Sem o debate, minorias são beneficiadas
O planejamento urbano pode sofrer interferências de uma série de interesses políticos e econômicos, principalmente de setores do mercado imobiliário. Para equilibrar as forças e garantir vantagens para a maioria da população, a sociedade precisa se unir em defesa das diretrizes definidas no Plano Diretor. A opinião é do arquiteto Nestor Razente, 51 anos, especialista nessa área.
''A aprovação do Plano Diretor implica em renúncia de certas vantagens de alguns agentes em benefício da maioria'', ressalta Razente. Por isso a importância das discussões públicas sobre o planejamento da cidade, que são o caminho para definir o futuro dos cidadãos de Londrina.
Também especialista em planejamento urbano e ex-presidente do Instituto de Pesquisa e Planejamento Urbano de Londrina (Ippul), o arquiteto José Luiz Faraco, 50, considera que a atual direção do órgão está no caminho certo, ao abrir o debate para a comunidade. ''Este é o caminho para o início da consolidação do Plano Diretor. A participação popular é importante. Como também é importante que o MP (Ministério Público) seja mais atuante, como está hoje. É preciso também um arcabouço jurídico para amparar as políticas previstas no plano'', avalia Faraco.

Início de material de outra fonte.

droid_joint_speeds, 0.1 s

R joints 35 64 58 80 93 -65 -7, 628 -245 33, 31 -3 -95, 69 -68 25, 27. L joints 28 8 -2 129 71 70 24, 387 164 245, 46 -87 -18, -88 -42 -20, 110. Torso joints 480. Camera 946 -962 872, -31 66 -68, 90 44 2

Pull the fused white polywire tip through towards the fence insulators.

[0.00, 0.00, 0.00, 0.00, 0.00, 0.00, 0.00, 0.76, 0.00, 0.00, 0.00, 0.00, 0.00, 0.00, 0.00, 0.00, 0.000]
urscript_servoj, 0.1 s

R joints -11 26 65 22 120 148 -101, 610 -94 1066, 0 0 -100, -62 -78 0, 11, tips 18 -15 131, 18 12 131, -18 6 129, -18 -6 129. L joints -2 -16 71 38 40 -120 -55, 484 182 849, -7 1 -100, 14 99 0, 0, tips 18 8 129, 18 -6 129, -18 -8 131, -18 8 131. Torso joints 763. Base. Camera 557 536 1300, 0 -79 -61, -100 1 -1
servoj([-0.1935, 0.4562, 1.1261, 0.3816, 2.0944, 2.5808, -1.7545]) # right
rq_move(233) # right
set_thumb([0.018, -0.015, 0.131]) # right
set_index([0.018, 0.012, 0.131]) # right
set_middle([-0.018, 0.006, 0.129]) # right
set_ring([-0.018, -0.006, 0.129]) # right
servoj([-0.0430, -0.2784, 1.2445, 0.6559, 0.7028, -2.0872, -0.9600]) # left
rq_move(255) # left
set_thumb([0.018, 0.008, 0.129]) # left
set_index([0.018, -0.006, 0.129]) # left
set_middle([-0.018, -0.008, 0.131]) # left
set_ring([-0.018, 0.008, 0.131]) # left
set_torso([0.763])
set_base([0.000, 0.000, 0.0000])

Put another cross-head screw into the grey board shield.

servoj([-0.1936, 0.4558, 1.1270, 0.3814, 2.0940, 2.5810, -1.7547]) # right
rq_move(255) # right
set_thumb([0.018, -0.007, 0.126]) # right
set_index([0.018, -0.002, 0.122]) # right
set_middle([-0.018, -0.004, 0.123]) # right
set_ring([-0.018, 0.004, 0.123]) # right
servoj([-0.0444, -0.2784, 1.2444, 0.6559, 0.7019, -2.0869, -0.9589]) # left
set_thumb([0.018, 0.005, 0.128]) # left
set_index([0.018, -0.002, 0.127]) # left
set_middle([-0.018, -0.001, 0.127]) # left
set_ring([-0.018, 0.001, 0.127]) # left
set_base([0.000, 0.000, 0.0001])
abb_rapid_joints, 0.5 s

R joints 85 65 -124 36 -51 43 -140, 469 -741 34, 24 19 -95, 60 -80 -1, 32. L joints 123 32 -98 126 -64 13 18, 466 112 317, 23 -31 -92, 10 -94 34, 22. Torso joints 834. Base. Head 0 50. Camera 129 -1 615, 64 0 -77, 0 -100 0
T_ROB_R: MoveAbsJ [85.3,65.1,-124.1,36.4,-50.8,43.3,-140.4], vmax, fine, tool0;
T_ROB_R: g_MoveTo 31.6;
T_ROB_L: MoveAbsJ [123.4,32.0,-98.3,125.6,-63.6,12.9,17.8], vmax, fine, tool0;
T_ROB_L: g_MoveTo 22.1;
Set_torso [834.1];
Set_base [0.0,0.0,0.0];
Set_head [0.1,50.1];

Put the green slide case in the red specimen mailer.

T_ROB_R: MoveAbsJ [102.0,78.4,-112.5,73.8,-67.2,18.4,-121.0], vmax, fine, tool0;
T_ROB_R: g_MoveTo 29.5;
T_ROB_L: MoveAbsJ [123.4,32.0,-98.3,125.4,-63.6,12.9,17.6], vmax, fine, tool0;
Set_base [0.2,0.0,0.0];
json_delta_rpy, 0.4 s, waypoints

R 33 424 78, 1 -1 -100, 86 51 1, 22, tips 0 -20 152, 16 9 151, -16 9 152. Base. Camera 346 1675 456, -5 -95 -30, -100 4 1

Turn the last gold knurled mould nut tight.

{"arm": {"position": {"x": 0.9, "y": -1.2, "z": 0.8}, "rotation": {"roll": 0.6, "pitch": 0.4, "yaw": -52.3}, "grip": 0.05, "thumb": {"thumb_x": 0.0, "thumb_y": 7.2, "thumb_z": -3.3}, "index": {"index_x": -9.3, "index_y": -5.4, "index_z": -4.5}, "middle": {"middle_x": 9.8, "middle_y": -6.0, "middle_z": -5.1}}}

Para eles, o novo Plano Diretor é importante por ter um caráter mais municipal, não mais restrito à zona urbana. Já o planejamento da cidade depende não apenas de mudanças de ruas e avenidas, mas de um conjunto de fatores: sistema viário, transporte coletivo e uso e ocupação do solo. Os arquitetos afirmam que não é mais possível lamentar o desenho das ruas estreitas legadas pelo ingleses na Área Central. O caminho é buscar soluções inovadoras.
Como exemplo, eles citam a já implantada bilhetagem eletrônica e corredores exclusivos para ônibus coletivos. O próprio desenho das ruas e a preservação dos fundos de vale são elementos que têm de ser observados pelos planejadores da cidade: ''Não estou afirmando que estas são as soluções, mas os problemas têm de ser discutidos'', ressalta Razente. O trânsito de Londrina, no entanto, não é considerado um grande problema pelos arquitetos. ''Quando tempo você demora para cruzar a cidade de carro, mesmo em hora de rush? Não é tão demorado'', acrescenta.
O tipo de equipamento social liberado para cada área também tem influência direta na qualidade do trânsito. A construção de uma escola, por exemplo, tem que prever acesso viável para o local. A necessidade de planejamento regional também é apontada como essencial. A integração até Maringá, prevista para o futuro, segundo os arquitetos, poderia até justificar a implantação de um sistema de metrô ou trem de superfície.